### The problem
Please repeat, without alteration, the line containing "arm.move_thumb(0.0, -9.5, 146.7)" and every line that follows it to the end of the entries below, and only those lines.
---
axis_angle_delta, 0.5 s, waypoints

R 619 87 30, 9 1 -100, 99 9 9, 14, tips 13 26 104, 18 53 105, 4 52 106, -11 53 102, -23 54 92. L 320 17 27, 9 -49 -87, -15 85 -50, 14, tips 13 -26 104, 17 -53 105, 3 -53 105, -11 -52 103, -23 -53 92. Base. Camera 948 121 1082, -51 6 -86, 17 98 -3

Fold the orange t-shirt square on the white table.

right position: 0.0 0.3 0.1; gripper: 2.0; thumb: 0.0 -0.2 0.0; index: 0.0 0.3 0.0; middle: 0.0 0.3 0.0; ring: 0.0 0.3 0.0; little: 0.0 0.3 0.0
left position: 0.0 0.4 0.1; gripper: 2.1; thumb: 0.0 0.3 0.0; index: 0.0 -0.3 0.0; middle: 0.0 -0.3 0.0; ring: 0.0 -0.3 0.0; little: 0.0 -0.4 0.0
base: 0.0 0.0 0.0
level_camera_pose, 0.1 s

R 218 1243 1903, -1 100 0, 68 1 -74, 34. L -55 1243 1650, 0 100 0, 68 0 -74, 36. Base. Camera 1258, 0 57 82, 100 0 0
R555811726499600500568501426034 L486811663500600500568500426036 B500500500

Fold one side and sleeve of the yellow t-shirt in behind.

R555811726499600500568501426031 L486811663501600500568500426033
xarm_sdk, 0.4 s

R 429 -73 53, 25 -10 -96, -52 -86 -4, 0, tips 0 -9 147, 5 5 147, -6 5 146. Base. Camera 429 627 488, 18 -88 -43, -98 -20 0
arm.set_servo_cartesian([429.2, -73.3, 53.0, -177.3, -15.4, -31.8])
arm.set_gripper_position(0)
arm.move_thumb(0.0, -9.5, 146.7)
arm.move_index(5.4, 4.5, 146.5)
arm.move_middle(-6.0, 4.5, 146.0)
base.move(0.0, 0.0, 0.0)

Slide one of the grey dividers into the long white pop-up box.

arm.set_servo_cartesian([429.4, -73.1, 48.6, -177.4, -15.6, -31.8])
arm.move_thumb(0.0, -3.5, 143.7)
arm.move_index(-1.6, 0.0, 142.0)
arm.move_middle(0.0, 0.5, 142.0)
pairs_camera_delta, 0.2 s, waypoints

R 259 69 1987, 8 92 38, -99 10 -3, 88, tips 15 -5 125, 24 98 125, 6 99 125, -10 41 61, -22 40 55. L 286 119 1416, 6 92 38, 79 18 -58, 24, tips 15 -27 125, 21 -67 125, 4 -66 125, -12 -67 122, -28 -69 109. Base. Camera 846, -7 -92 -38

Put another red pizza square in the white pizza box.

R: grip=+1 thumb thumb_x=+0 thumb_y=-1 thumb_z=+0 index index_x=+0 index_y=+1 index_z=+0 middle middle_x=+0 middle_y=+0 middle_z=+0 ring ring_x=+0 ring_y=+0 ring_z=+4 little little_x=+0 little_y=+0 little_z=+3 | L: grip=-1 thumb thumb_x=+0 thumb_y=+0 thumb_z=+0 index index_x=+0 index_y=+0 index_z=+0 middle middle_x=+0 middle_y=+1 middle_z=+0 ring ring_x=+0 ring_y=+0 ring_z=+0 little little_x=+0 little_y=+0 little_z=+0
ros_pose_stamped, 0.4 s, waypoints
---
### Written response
arm.move_thumb(0.0, -9.5, 146.7)
arm.move_index(5.4, 4.5, 146.5)
arm.move_middle(-6.0, 4.5, 146.0)
base.move(0.0, 0.0, 0.0)

Slide one of the grey dividers into the long white pop-up box.

arm.set_servo_cartesian([429.4, -73.1, 48.6, -177.4, -15.6, -31.8])
arm.move_thumb(0.0, -3.5, 143.7)
arm.move_index(-1.6, 0.0, 142.0)
arm.move_middle(0.0, 0.5, 142.0)
pairs_camera_delta, 0.2 s, waypoints

R 259 69 1987, 8 92 38, -99 10 -3, 88, tips 15 -5 125, 24 98 125, 6 99 125, -10 41 61, -22 40 55. L 286 119 1416, 6 92 38, 79 18 -58, 24, tips 15 -27 125, 21 -67 125, 4 -66 125, -12 -67 122, -28 -69 109. Base. Camera 846, -7 -92 -38

Put another red pizza square in the white pizza box.

R: grip=+1 thumb thumb_x=+0 thumb_y=-1 thumb_z=+0 index index_x=+0 index_y=+1 index_z=+0 middle middle_x=+0 middle_y=+0 middle_z=+0 ring ring_x=+0 ring_y=+0 ring_z=+4 little little_x=+0 little_y=+0 little_z=+3 | L: grip=-1 thumb thumb_x=+0 thumb_y=+0 thumb_z=+0 index index_x=+0 index_y=+0 index_z=+0 middle middle_x=+0 middle_y=+1 middle_z=+0 ring ring_x=+0 ring_y=+0 ring_z=+0 little little_x=+0 little_y=+0 little_z=+0
ros_pose_stamped, 0.4 s, waypoints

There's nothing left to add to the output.